Management of Warfarin Therapy During Dental Procedures
For a 46-year-old patient on long-term warfarin for history of pulmonary embolism, warfarin therapy should be continued during dental work with the use of local pro-hemostatic agents rather than interrupting anticoagulation. 1
Evidence-Based Approach to Dental Procedures on Warfarin
The American College of Chest Physicians (ACCP) provides clear guidance on this issue in their 2022 clinical practice guidelines:
- For patients on vitamin K antagonists (VKAs) like warfarin who need dental procedures, continuing VKA therapy with pro-hemostatic agents is recommended over interrupting anticoagulation 1
- This recommendation is based on multiple randomized trials and prospective cohort studies showing no significant increase in bleeding with VKA continuation 1
Risk Assessment
Thromboembolic Risk
- Patient has history of unprovoked pulmonary embolism (2015)

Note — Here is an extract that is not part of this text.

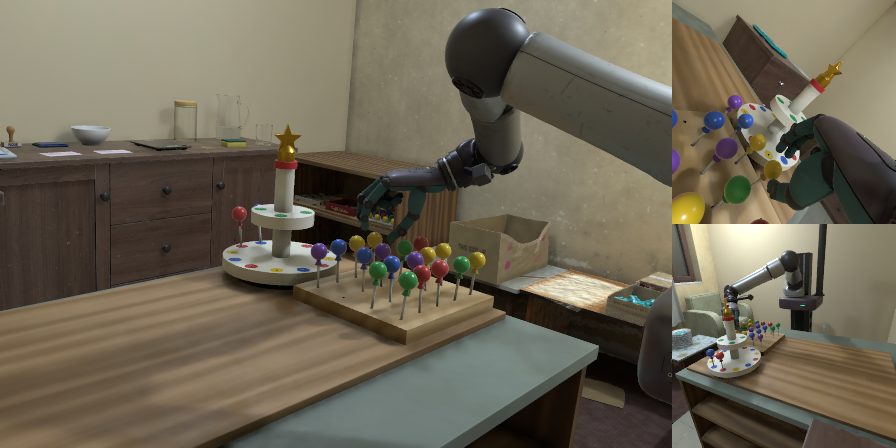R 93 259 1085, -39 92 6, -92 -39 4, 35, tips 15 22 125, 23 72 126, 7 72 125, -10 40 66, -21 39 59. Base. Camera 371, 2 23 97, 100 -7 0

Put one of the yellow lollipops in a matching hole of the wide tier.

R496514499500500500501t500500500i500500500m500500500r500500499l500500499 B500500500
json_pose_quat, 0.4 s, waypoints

- Interruption of anticoagulation, even short-term, carries risk of thromboembolism (0.7% within 30 days) 2
Bleeding Risk
- Dental procedures (including extractions, root canals, fillings/crowns) are classified as "minimal bleeding risk" procedures 1
- Continuing VKAs is associated with a low (approximately 5%) risk of self-limiting bleeding 1
Practical Management Algorithm
Pre-procedure preparation:
- Verify INR within 24 hours before procedure
- Target INR should be in therapeutic range (2.0-3.0) 1
- No need to reduce or stop warfarin dose
During the procedure:
- Use tranexamic acid mouthwash (5-10 mL of 5% solution) immediately before procedure 1
- Employ local hemostatic measures:
- Extra sutures
- Absorbable gelatin sponges
- Oxidized cellulose
- Local pressure
Post-procedure care:
- Continue tranexamic acid mouthwash 2-3 times daily for 1-2 days 1
- Apply local pressure to control minor oozing
- Avoid hot foods/drinks for 24 hours
- Avoid vigorous mouth rinsing
Special Considerations
- Multiple extractions: Even with multiple extractions, warfarin can be continued with proper local hemostatic measures 1
- Root canal procedures: These are generally less hemorrhagic than extractions and can be performed safely without warfarin interruption 1
- Fillings/crowns: These procedures have minimal bleeding risk and can be performed without altering anticoagulation 1
Common Pitfalls to Avoid
Unnecessary interruption of warfarin: This practice increases thromboembolic risk without providing significant benefit in bleeding reduction 2
Inadequate local hemostasis: Failure to use pro-hemostatic agents like tranexamic acid can lead to preventable bleeding complications 1
Inconsistent INR monitoring: Ensure INR is checked within 24 hours of procedure to confirm it's within therapeutic range 3
Lack of communication: Ensure dental provider is aware of anticoagulation status and management plan
Despite widespread belief among some dental practitioners that warfarin should be interrupted 4, the current evidence and guidelines strongly support continuing warfarin therapy during dental procedures when appropriate local hemostatic measures are employed.